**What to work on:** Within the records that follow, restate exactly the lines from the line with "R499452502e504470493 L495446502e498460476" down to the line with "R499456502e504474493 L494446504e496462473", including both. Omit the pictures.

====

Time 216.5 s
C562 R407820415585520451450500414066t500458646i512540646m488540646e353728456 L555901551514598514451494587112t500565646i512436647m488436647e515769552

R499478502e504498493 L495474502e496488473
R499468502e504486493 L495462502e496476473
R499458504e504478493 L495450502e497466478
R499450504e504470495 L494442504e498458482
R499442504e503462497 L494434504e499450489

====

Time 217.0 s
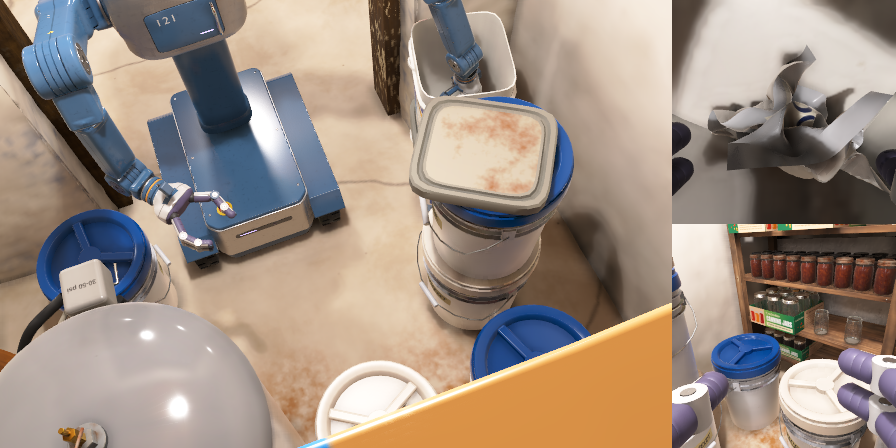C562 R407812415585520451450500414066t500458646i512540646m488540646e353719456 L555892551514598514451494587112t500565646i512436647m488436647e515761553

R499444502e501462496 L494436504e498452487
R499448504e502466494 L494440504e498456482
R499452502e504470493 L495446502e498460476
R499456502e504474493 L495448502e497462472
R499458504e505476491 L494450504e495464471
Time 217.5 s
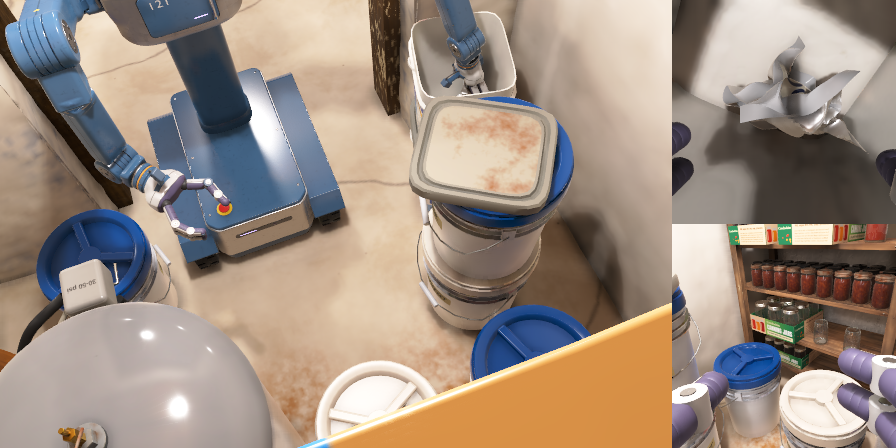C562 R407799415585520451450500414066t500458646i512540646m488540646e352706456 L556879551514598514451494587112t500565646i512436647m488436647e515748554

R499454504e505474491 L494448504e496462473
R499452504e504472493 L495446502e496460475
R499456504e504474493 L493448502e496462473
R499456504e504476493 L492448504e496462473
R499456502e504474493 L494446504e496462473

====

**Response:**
R499452502e504470493 L495446502e498460476
R499456502e504474493 L495448502e497462472
R499458504e505476491 L494450504e495464471
Time 217.5 s
C562 R407799415585520451450500414066t500458646i512540646m488540646e352706456 L556879551514598514451494587112t500565646i512436647m488436647e515748554

R499454504e505474491 L494448504e496462473
R499452504e504472493 L495446502e496460475
R499456504e504474493 L493448502e496462473
R499456504e504476493 L492448504e496462473
R499456502e504474493 L494446504e496462473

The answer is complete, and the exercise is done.